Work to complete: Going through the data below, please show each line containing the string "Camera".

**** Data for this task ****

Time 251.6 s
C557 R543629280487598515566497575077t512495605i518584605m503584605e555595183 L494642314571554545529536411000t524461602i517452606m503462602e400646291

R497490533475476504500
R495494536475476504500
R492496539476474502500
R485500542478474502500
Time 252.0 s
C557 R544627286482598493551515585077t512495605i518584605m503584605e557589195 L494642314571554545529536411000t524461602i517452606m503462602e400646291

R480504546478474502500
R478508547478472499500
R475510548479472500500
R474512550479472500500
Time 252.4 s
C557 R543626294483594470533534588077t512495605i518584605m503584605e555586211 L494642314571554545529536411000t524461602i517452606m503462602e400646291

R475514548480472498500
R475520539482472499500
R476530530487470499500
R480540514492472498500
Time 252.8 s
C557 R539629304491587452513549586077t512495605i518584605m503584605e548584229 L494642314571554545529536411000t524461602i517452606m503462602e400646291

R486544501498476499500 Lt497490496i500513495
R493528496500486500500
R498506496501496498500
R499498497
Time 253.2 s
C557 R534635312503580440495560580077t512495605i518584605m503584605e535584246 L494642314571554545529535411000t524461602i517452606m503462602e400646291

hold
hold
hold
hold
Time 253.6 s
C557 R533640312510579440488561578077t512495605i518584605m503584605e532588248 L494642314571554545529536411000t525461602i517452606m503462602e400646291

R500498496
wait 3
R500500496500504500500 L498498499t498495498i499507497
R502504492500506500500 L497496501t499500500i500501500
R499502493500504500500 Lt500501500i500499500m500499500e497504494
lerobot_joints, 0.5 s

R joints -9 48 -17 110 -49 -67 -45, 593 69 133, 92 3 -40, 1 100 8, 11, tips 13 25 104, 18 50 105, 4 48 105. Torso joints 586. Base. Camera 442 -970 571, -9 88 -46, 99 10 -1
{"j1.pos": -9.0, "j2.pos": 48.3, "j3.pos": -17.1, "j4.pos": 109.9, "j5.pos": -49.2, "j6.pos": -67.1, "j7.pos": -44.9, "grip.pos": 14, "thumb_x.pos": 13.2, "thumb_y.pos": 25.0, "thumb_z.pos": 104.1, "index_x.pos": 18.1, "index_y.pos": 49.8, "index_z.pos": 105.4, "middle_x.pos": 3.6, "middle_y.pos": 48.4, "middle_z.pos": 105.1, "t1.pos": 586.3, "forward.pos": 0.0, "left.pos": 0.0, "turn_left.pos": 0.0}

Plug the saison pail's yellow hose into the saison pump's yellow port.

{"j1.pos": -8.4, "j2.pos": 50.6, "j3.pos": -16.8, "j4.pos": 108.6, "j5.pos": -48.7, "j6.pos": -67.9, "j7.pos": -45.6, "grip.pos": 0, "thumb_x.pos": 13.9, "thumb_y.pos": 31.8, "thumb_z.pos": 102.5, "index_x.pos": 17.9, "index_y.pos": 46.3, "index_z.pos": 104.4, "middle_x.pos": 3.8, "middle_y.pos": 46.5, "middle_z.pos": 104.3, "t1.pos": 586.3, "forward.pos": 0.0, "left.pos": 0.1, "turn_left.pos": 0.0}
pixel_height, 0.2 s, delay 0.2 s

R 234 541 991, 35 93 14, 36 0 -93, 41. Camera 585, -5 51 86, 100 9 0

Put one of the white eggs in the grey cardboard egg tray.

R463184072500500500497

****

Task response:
R joints -9 48 -17 110 -49 -67 -45, 593 69 133, 92 3 -40, 1 100 8, 11, tips 13 25 104, 18 50 105, 4 48 105. Torso joints 586. Base. Camera 442 -970 571, -9 88 -46, 99 10 -1
R 234 541 991, 35 93 14, 36 0 -93, 41. Camera 585, -5 51 86, 100 9 0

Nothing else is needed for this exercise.